I immediately announced that I would be providing a very different perspective and that while I acknowledged some of the dangers and concerns I actually disagreed with many of the points made by the first two speakers. I’ll not post the presentation here, it wasn’t that inspiring but it contained similar content to this one done last summer.  I recognized the lateness of the evening but also wanted to provide hope and balance to a very one sided and what I believed to be somewhat misguided discussion. We had a brief Q and A afterward and many parents expressed their gratitude about hearing another side.

It was a weird evening to say the least. While I recognize the concerns of students acting badly online, these students, I presume are using facebook the way most are: posting a few photos, giving status updates and connecting with friends. I’ll restate this piece of research from the PEW Internet and American Life Project

Our research, actually looking at what puts kids at risk for receiving the most serious kinds of sexual solicitation online, suggests that it’s not giving out personal information that puts kid at risk. It’s not having a blog or a personal website that does that either. What puts kids in danger is being willing to talk about sex online with strangers or having a pattern of multiple risky activities on the web like going to sex sites and chat rooms, meeting lots of people there, kind of behaving in what we call like an internet daredevil.

This completely contradicted what both the police officer and counselor were saying. I stressed that I wanted my kids stuff to be online and that sometimes that included personal things. My 10 year old writes about personal things. That’s what she knows. I don’t worry about her. My own kids see me modeling appropriate behaviour and we talk about what we do online. As Will writes, I want my kids to be found. I also stressed that my concerns continue to revolve around cyberbullying, understanding the changing nature of privacy as well as the lack of critical thinking and understanding of digital content and authentication of information. I also added this quote from danah boyd:

Why are we so obsessed with the registered sex offender side of the puzzle when the troubled kids are right in front of us? Why are we so obsessed with the Internet side of the puzzle when so many more kids are abused in their own homes? I feel like this whole conversation has turned into a distraction. Money and time is being spent focusing on the things that people fear rather than the very real and known risks that kids face. This breaks my heart.

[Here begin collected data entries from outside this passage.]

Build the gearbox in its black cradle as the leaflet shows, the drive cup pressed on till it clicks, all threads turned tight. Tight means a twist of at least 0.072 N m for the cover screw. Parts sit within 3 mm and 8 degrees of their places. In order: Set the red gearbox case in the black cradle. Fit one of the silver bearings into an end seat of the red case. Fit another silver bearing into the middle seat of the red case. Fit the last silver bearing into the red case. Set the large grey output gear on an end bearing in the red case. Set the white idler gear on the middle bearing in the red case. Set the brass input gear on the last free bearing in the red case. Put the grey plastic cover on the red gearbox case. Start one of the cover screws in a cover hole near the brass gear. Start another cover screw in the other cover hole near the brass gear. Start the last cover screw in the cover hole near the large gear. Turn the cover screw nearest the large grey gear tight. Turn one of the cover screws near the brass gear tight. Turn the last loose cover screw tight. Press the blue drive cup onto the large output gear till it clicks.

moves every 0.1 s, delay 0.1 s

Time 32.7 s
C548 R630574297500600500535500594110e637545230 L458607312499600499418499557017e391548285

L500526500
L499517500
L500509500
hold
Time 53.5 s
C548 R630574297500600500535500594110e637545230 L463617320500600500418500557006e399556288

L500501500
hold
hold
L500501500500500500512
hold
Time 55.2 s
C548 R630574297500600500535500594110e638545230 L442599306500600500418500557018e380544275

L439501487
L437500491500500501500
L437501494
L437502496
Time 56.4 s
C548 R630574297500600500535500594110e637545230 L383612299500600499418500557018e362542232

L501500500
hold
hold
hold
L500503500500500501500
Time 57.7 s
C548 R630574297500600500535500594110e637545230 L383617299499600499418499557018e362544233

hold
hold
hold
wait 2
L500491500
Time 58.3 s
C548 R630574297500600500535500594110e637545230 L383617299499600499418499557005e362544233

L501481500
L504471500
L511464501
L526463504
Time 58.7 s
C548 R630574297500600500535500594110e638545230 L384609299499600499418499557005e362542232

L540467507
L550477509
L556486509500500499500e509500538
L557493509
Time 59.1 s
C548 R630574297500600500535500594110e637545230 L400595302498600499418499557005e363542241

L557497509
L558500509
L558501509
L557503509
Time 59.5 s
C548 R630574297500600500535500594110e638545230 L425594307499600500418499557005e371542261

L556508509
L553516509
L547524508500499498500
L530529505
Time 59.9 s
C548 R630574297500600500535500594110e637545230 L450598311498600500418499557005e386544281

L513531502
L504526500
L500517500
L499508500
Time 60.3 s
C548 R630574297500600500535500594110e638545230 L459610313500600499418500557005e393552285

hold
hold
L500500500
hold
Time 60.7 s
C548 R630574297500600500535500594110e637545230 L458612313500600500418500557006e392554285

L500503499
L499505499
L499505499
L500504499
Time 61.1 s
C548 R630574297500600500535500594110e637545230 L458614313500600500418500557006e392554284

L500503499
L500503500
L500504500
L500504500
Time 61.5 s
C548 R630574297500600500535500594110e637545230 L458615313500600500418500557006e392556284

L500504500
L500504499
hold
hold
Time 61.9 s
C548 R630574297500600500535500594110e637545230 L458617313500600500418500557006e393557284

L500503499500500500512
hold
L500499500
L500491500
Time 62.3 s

I feel like I’ve posted about this too many times. 2 years ago, we had few educators using any form of social networks and thus the discussions were few. Today their is more information and we have more educators using Facebook and have just enough knowledge to be dangerous. I’m perplexed about how to shift the conversation away from the fear. Fear is usually attached to the unknown. Most of these parents and teachers simply don’t know and it’s always easier to attach a quick label to the unknown. If it’s presented as a threat to children, well, you know the rest of that story.

Today this happened at the school.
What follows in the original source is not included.